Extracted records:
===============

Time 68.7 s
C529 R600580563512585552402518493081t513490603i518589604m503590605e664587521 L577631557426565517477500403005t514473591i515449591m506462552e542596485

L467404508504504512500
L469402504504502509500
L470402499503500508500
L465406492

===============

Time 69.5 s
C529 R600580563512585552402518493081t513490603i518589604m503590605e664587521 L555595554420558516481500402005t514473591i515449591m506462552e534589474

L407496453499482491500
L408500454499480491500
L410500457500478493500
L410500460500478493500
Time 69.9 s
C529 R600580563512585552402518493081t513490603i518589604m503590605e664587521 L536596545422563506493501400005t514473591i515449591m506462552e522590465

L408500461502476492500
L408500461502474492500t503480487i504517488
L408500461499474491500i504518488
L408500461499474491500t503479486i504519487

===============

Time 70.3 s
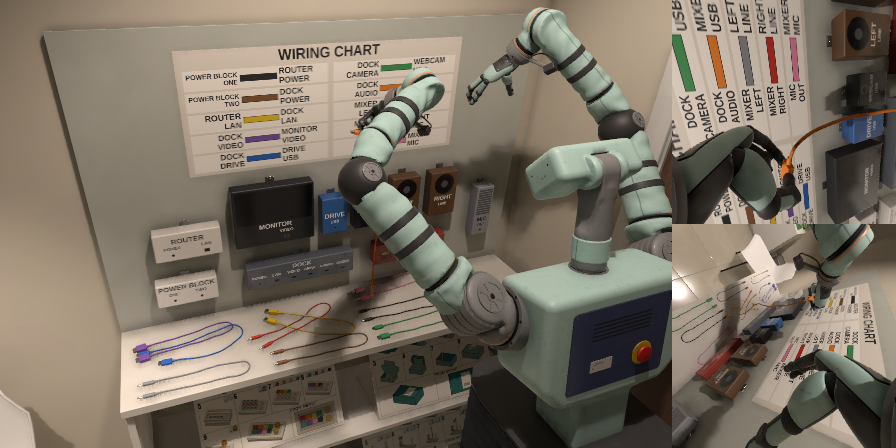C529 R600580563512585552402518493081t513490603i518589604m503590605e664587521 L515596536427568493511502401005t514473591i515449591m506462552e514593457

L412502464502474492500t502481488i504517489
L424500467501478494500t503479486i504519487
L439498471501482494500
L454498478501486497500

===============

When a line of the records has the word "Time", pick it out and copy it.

Time 68.7 s
Time 69.5 s
Time 69.9 s
Time 70.3 s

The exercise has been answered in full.